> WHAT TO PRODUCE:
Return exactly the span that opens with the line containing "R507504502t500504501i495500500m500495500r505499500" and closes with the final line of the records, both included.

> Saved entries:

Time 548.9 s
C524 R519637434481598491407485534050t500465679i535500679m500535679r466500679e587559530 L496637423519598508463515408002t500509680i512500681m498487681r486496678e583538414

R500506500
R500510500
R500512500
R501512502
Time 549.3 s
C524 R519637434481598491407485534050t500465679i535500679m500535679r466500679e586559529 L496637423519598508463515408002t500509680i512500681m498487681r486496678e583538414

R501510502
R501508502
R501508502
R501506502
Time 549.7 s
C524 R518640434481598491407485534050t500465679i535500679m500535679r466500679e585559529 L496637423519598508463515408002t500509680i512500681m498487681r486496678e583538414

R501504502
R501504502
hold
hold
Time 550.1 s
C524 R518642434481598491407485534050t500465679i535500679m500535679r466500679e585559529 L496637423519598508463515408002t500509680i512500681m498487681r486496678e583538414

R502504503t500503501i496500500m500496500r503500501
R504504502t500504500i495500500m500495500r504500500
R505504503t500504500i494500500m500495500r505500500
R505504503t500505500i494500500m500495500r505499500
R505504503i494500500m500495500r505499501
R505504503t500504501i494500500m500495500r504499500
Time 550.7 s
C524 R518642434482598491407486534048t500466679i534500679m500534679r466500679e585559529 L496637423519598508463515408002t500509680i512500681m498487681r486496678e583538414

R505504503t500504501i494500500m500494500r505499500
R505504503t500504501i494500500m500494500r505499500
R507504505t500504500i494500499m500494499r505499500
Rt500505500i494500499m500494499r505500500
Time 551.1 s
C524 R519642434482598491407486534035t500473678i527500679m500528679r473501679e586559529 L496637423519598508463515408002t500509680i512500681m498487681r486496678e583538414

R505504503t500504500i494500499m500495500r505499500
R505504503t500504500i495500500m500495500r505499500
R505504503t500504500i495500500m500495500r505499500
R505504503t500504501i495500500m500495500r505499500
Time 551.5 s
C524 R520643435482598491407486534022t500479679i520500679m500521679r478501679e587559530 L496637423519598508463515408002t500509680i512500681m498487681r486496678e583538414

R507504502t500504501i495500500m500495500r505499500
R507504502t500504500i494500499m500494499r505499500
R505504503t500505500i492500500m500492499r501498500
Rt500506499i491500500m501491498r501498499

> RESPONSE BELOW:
R507504502t500504501i495500500m500495500r505499500
R507504502t500504500i494500499m500494499r505499500
R505504503t500505500i492500500m500492499r501498500
Rt500506499i491500500m501491498r501498499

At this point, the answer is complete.